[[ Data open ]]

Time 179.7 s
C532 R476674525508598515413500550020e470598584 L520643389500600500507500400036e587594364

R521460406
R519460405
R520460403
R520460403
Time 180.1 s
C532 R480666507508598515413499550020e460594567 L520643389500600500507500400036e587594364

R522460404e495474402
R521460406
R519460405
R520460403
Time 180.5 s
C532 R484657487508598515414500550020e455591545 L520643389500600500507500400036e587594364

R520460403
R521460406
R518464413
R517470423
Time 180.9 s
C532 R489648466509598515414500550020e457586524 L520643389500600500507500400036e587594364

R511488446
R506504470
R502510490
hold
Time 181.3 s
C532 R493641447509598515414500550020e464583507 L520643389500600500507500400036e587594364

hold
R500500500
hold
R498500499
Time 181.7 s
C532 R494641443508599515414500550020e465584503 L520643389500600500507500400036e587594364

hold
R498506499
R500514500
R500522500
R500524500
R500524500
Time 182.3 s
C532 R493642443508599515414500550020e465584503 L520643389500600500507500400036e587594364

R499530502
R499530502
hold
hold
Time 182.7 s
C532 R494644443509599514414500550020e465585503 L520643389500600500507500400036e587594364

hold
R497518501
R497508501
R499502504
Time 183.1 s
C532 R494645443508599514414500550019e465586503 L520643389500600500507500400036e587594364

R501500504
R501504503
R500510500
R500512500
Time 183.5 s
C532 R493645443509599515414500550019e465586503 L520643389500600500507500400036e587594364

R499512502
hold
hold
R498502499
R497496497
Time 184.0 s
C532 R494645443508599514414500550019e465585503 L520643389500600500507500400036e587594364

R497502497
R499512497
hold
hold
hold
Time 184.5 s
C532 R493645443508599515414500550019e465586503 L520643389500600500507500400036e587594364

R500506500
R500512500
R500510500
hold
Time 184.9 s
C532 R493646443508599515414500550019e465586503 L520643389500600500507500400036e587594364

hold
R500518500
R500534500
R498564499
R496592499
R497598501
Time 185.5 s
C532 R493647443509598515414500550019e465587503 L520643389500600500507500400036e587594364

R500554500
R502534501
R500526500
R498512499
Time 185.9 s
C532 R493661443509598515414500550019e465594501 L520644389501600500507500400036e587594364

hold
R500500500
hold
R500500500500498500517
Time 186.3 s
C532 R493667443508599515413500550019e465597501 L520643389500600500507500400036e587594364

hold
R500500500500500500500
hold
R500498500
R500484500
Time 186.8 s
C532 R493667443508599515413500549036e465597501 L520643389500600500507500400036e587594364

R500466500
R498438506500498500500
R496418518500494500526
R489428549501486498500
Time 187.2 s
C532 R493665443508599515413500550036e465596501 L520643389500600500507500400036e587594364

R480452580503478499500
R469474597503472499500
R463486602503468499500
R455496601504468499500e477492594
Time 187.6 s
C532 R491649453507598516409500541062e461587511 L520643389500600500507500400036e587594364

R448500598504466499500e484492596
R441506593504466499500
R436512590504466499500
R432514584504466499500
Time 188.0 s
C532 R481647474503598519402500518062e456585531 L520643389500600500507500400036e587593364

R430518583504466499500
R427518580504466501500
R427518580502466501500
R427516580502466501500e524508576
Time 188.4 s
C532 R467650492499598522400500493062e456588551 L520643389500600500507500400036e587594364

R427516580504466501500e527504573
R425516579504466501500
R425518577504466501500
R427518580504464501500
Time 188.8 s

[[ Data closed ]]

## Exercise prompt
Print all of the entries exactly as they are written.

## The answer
Time 179.7 s
C532 R476674525508598515413500550020e470598584 L520643389500600500507500400036e587594364

R521460406
R519460405
R520460403
R520460403
Time 180.1 s
C532 R480666507508598515413499550020e460594567 L520643389500600500507500400036e587594364

R522460404e495474402
R521460406
R519460405
R520460403
Time 180.5 s
C532 R484657487508598515414500550020e455591545 L520643389500600500507500400036e587594364

R520460403
R521460406
R518464413
R517470423
Time 180.9 s
C532 R489648466509598515414500550020e457586524 L520643389500600500507500400036e587594364

R511488446
R506504470
R502510490
hold
Time 181.3 s
C532 R493641447509598515414500550020e464583507 L520643389500600500507500400036e587594364

hold
R500500500
hold
R498500499
Time 181.7 s
C532 R494641443508599515414500550020e465584503 L520643389500600500507500400036e587594364

hold
R498506499
R500514500
R500522500
R500524500
R500524500
Time 182.3 s
C532 R493642443508599515414500550020e465584503 L520643389500600500507500400036e587594364

R499530502
R499530502
hold
hold
Time 182.7 s
C532 R494644443509599514414500550020e465585503 L520643389500600500507500400036e587594364

hold
R497518501
R497508501
R499502504
Time 183.1 s
C532 R494645443508599514414500550019e465586503 L520643389500600500507500400036e587594364

R501500504
R501504503
R500510500
R500512500
Time 183.5 s
C532 R493645443509599515414500550019e465586503 L520643389500600500507500400036e587594364

R499512502
hold
hold
R498502499
R497496497
Time 184.0 s
C532 R494645443508599514414500550019e465585503 L520643389500600500507500400036e587594364

R497502497
R499512497
hold
hold
hold
Time 184.5 s
C532 R493645443508599515414500550019e465586503 L520643389500600500507500400036e587594364

R500506500
R500512500
R500510500
hold
Time 184.9 s
C532 R493646443508599515414500550019e465586503 L520643389500600500507500400036e587594364

hold
R500518500
R500534500
R498564499
R496592499
R497598501
Time 185.5 s
C532 R493647443509598515414500550019e465587503 L520643389500600500507500400036e587594364

R500554500
R502534501
R500526500
R498512499
Time 185.9 s
C532 R493661443509598515414500550019e465594501 L520644389501600500507500400036e587594364

hold
R500500500
hold
R500500500500498500517
Time 186.3 s
C532 R493667443508599515413500550019e465597501 L520643389500600500507500400036e587594364

hold
R500500500500500500500
hold
R500498500
R500484500
Time 186.8 s
C532 R493667443508599515413500549036e465597501 L520643389500600500507500400036e587594364

R500466500
R498438506500498500500
R496418518500494500526
R489428549501486498500
Time 187.2 s
C532 R493665443508599515413500550036e465596501 L520643389500600500507500400036e587594364

R480452580503478499500
R469474597503472499500
R463486602503468499500
R455496601504468499500e477492594
Time 187.6 s
C532 R491649453507598516409500541062e461587511 L520643389500600500507500400036e587594364

R448500598504466499500e484492596
R441506593504466499500
R436512590504466499500
R432514584504466499500
Time 188.0 s
C532 R481647474503598519402500518062e456585531 L520643389500600500507500400036e587593364

R430518583504466499500
R427518580504466501500
R427518580502466501500
R427516580502466501500e524508576
Time 188.4 s
C532 R467650492499598522400500493062e456588551 L520643389500600500507500400036e587594364

R427516580504466501500e527504573
R425516579504466501500
R425518577504466501500
R427518580504464501500
Time 188.8 s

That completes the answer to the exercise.